Which number is a solution of the inequality?
6 > z(10-z)
This inequality can be rewritten as z^2 - 10z + 6 > 0.
To solve this quadratic inequality, we can first find the zeros of the related quadratic equation, which is z^2 - 10z + 6 = 0.
By factoring or using the quadratic formula, the zeros are z ≈ 9.34 and z ≈ 0.66.
Next, we can plot these zeros on a number line to determine the solution intervals.

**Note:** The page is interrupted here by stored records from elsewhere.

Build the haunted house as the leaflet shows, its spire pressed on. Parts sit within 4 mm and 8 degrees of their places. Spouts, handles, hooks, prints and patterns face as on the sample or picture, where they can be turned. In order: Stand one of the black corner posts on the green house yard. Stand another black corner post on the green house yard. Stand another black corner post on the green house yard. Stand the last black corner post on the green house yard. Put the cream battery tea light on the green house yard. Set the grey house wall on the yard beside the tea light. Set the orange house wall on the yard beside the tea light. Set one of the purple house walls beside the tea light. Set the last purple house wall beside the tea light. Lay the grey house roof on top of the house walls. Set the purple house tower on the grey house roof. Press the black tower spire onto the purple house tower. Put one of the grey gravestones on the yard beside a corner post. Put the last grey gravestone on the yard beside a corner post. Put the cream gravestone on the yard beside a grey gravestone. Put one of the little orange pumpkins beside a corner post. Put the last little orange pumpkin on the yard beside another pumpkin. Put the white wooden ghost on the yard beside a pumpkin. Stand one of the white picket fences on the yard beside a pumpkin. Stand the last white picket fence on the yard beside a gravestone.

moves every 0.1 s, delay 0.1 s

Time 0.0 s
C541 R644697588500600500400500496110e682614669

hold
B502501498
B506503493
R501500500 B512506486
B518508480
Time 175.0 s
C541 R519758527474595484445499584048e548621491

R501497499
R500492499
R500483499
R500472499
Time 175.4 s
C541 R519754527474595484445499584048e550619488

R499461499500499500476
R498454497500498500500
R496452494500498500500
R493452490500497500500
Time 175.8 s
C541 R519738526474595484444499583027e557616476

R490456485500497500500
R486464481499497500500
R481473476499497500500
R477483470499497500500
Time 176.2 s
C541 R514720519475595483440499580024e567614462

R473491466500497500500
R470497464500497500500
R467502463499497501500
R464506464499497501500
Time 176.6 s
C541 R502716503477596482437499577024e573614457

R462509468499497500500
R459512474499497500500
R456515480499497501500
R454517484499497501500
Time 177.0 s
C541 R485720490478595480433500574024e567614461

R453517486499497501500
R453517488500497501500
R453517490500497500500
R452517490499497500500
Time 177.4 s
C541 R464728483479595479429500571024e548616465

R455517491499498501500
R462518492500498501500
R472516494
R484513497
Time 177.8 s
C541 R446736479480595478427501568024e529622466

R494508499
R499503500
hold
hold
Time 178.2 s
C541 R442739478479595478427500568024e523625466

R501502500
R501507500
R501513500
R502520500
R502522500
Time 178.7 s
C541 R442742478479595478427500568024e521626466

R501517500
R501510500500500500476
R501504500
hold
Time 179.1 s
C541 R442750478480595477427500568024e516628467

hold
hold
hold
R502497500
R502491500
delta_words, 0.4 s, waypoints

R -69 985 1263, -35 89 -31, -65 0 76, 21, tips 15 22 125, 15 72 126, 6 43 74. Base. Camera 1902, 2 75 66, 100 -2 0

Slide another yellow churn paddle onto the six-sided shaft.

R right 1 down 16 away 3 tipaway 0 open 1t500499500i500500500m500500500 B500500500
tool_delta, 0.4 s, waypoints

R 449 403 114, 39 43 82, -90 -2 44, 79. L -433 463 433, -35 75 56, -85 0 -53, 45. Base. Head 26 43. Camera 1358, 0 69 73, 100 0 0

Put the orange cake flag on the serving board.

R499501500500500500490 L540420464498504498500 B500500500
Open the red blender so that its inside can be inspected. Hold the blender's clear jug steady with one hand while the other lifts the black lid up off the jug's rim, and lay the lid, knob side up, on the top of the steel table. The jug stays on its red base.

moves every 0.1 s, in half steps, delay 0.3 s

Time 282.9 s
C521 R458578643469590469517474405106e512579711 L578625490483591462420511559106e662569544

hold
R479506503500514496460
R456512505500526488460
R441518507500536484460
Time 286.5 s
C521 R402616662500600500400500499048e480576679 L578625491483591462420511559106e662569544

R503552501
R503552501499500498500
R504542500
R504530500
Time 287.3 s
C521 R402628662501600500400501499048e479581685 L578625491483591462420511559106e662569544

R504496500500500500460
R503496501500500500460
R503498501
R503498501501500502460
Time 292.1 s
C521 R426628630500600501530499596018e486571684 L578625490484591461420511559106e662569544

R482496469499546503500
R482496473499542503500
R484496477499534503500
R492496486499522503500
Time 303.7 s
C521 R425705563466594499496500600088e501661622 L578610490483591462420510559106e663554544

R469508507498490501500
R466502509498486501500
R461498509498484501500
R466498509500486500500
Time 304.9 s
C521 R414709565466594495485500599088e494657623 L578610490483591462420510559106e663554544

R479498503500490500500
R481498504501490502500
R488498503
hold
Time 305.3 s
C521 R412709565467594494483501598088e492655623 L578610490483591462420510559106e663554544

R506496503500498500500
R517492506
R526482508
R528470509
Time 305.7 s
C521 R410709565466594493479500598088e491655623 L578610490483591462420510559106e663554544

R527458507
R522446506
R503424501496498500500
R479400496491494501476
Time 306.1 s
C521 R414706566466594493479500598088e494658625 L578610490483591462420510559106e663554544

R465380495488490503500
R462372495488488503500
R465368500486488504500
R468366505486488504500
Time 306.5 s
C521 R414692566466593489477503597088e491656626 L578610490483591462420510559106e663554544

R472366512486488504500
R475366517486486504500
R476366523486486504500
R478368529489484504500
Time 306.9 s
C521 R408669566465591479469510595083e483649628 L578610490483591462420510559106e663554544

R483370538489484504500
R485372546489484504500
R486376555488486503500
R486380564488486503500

On the number line, we have:
0.66 9.34
Now we can test a value in each interval to determine if it satisfies the inequality.
If we test a value less than 0.66, such as z = 0, we get:
6 > 0(10-0)
6 > 0 (which is true)
If we test a value greater than 9.34, such as z = 10, we get:
6 > 10(10-10)
6 > 0 (which is false)
Thus, the solution to the inequality is z < 0.66 or z > 9.34.
To find the number that is a solution of the inequality 6 > z(10-z), we need to solve the quadratic inequality.
Step 1: Rearrange the inequality to have zero on one side:
z(10-z) - 6 > 0
Step 2: Expand the expression:
10z - z^2 - 6 > 0
Step 3: Reorder the terms:
-z^2 + 10z - 6 > 0
Step 4: Solve the quadratic equation by factoring or using the quadratic formula. In this case, let's use factoring:
(-z + 2)(z - 3) > 0
Step 5: Set each factor equal to zero and solve for z:
-z + 2 = 0 or z - 3 = 0
Solving these equations gives:
z = 2 or z = 3
Step 6: Construct a sign chart to determine the intervals where the inequality is true or false:
(-infinity, 2) (2, 3) (3, +infinity)
+ - +
Step 7: Determine the sign of the inequality in each interval:
- For z < 2, the expression (-z + 2)(z - 3) is positive, so it satisfies the inequality.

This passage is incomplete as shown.